My first solution was to write a script that runs rpcinfo -p, extracts the actually assigned port numbers, and updates a firewall rule to let them through. This works, but is fragile and takes some systemd trickery to get the list updated if NFS were to be restarted.

My second solution was to do enough Google searches to find how to set the daemons' ports. This is for OpenSuSE Leap 42.1, but is identical in prior SuSE versions, and forum postings suggest that the same configuration file and variable names are used for the Red Hat family including CentOS, and possibly also Ubuntu. I assigned ports sort of arbitrarily, and added these variables to /etc/sysconfig/nfs:

MOUNTD_PORT="901"
STATD_PORT="9904" (rpc.statd drops privileges and can't use 902)
LOCKD_TCPPORT="903"
LOCKD_UDPPORT="903"

Then these ports were opened in the firewall. An alternative for kernel module lockd is to create /etc/modprobe.d/50-lockd.conf containing options lockd nlm_udpport=903 nlm_tcpport=903.

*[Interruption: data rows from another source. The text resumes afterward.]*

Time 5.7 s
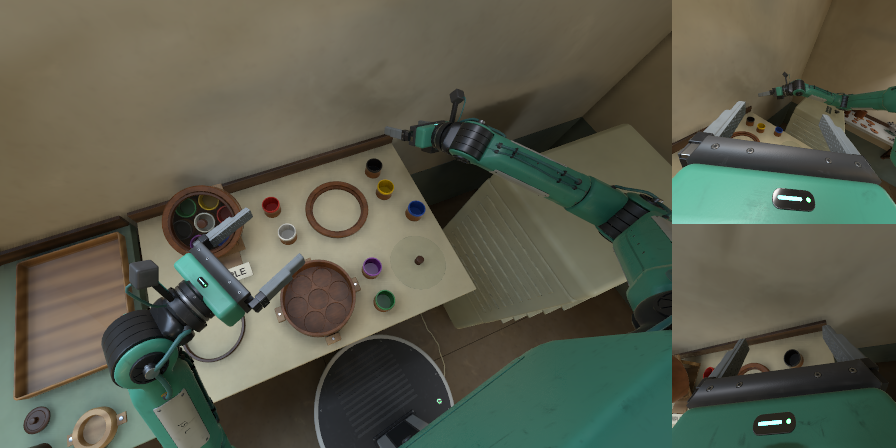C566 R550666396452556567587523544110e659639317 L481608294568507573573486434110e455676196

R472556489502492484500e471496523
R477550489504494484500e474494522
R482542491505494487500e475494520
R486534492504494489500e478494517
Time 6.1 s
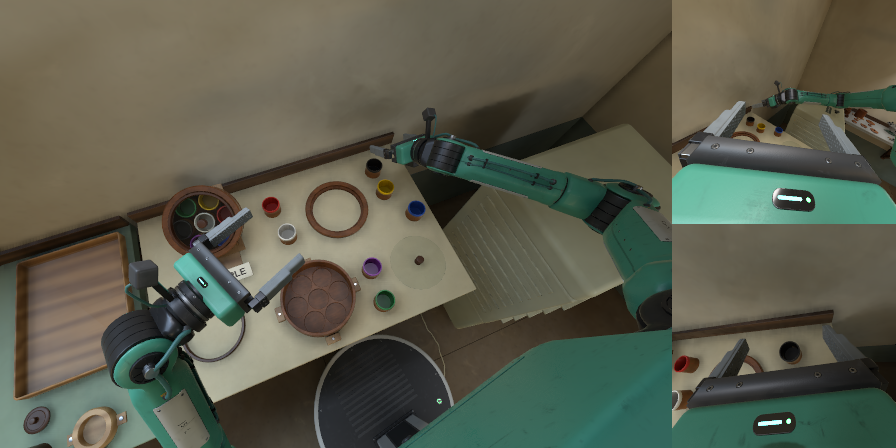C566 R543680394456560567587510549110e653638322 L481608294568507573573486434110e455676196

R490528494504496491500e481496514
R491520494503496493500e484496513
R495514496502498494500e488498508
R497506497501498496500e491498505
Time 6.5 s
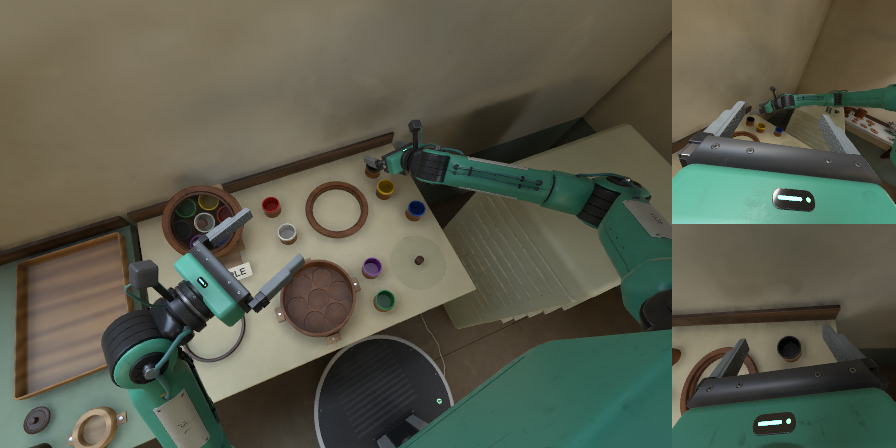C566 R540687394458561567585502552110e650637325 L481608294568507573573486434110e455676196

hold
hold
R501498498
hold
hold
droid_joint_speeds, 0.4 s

Also you need to add the fixed ports (except $STATD_PORT) to /etc/bindresvport.blacklist . When RPC ports are assigned at random, this will prevent your fixed ports from being used. Other services, like CUPS, also need to be in this file.

User Mapping

In NFS the server relies on the client's operating system (running as root) to not be hacked and to honestly report which user is trying to access the exported files, so the server can use normal access control methods like mode bits and POSIX ACLs. For protocol versions 3 and earlier the client reports a numerical UID, which therefore has to be in sync between the client and the server. The biggest can of worms with NFS version 4 is user mapping: the client's alphabetic loginID is sent to the server. So the loginIDs still have to be in sync, but not the UIDs; the server maps the loginID to a UID in its own way.

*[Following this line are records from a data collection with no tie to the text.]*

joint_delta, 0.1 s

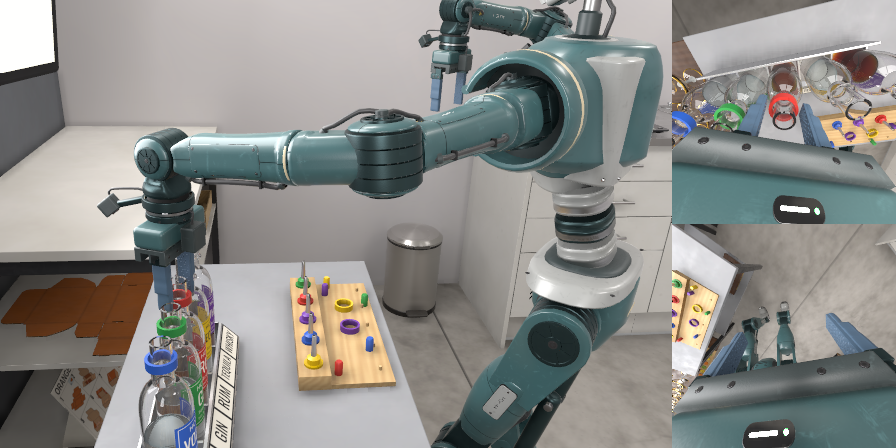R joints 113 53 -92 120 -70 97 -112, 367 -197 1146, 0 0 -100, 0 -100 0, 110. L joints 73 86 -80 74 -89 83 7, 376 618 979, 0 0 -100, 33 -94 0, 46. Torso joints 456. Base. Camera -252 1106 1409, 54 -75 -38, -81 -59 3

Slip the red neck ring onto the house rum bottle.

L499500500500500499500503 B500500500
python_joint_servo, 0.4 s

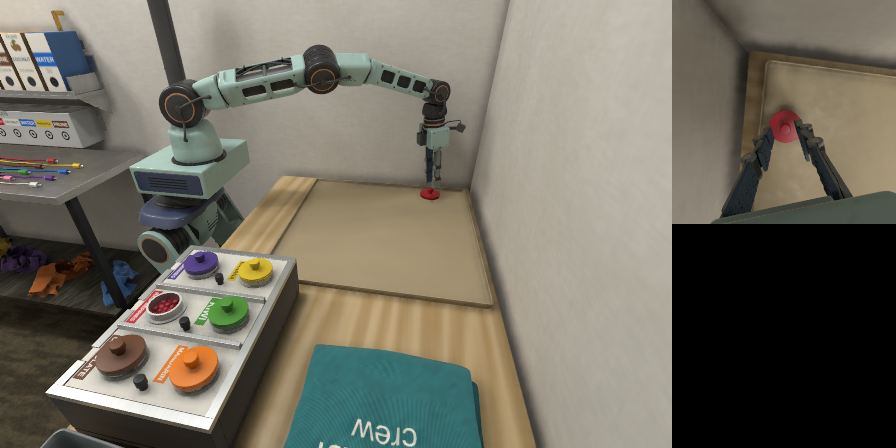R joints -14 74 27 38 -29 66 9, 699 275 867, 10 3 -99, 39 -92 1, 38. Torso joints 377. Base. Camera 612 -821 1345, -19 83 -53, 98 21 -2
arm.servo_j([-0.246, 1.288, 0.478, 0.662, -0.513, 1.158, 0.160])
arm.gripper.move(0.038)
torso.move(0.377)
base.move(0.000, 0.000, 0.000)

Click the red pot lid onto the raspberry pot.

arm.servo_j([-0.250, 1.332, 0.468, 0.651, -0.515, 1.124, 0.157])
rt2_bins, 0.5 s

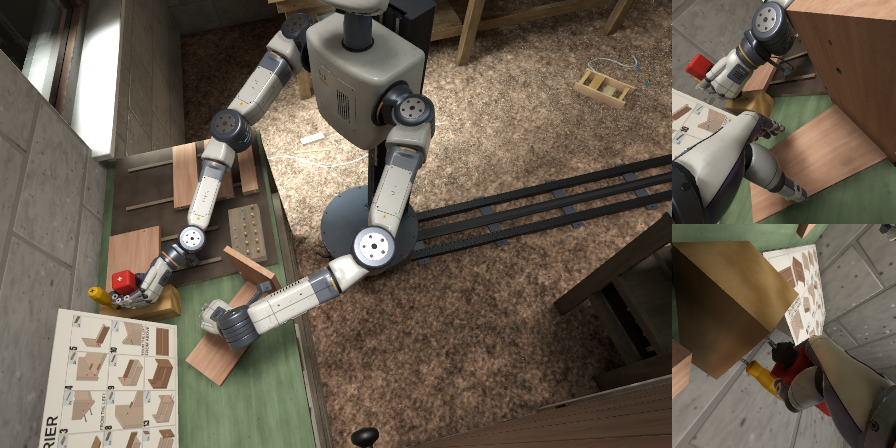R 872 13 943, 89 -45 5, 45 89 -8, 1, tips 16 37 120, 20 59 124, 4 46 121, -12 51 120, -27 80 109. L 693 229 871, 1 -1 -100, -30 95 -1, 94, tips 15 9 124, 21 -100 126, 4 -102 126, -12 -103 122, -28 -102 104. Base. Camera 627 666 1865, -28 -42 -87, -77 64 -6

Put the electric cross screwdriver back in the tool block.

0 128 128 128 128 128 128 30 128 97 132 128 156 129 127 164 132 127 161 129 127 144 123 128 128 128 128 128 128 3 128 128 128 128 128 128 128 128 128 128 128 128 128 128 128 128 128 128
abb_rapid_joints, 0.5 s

The main use case where UIDs can't be synced is where the client and server are in different organizations, e.g. client at home, server at work. Of course there's also the problem of syncing the loginIDs, but that is a little easier. However, you have a security issue: if the client is controlled by other than the server's organization, its sysop can configure whatever UID or loginID he pleases, and could steal files to which his organization is not entitled. So the server's sysop usually refuses to export to clients not under its control, i.e. expected to dishonestly report the UID or loginID.

Work to home mounting is requested frequently, and Microsoft Windows can handle it: the client gets a Kerberos ticket for the server's realm by giving the foreign loginID and password. But unfortunately in the NFSv4 implementation in Linux, user mapping has turned out (for me) to not be reliable: the map daemon at random times gets into a mode where it maps all the users to nobody, and you have to reboot the server to recover; restarting all the daemons is not sufficient, nor is it effective to signal the kernel to clear its ID map cache.

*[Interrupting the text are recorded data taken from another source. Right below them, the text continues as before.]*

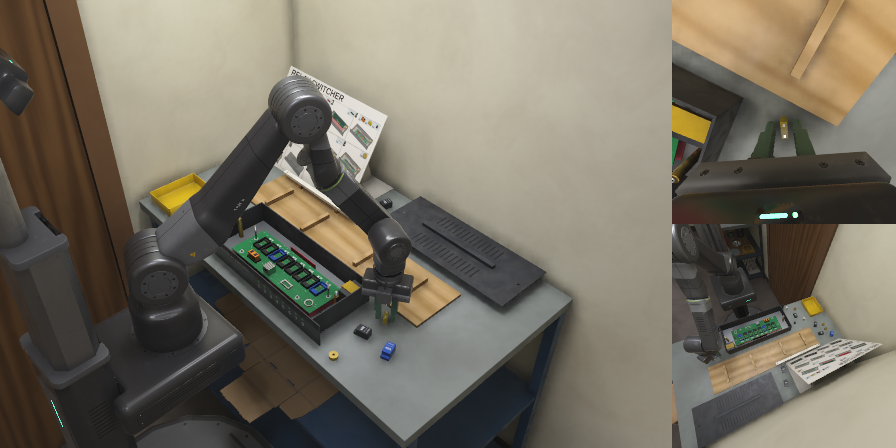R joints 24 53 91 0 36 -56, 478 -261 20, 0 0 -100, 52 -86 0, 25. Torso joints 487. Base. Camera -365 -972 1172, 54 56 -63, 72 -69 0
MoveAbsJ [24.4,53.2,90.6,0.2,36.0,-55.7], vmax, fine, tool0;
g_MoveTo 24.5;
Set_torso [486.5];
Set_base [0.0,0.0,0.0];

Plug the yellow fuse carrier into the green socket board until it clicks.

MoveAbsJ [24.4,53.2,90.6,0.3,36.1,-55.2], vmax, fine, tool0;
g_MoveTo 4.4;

Also on my home net but not at work, when I use NFSv4 the server exports nothing about half the time, then recovers without intervention, whereas NFSv3 never fails. So I have reverted to protocol version 3.

System Monitor

I also wrote system monitor scripts. The one for autofs picks a partner that's up, and checks if /net/$PARTNER/$MTPT can be accessed, i.e. can be mounted. /home is always exported and it has a copy of /etc/exports at toplevel, so the script knows which filesystems to test. The script also checks autofs access from $HOSTNAME, i.e. from itself, and makes sure a bind mount is being used.

The test script for nfs-server picks a partner and uses SSH restricted execution to run itself there. The partner tries to mount each exported filesystem, and if this fails, the script restarts nfs-server.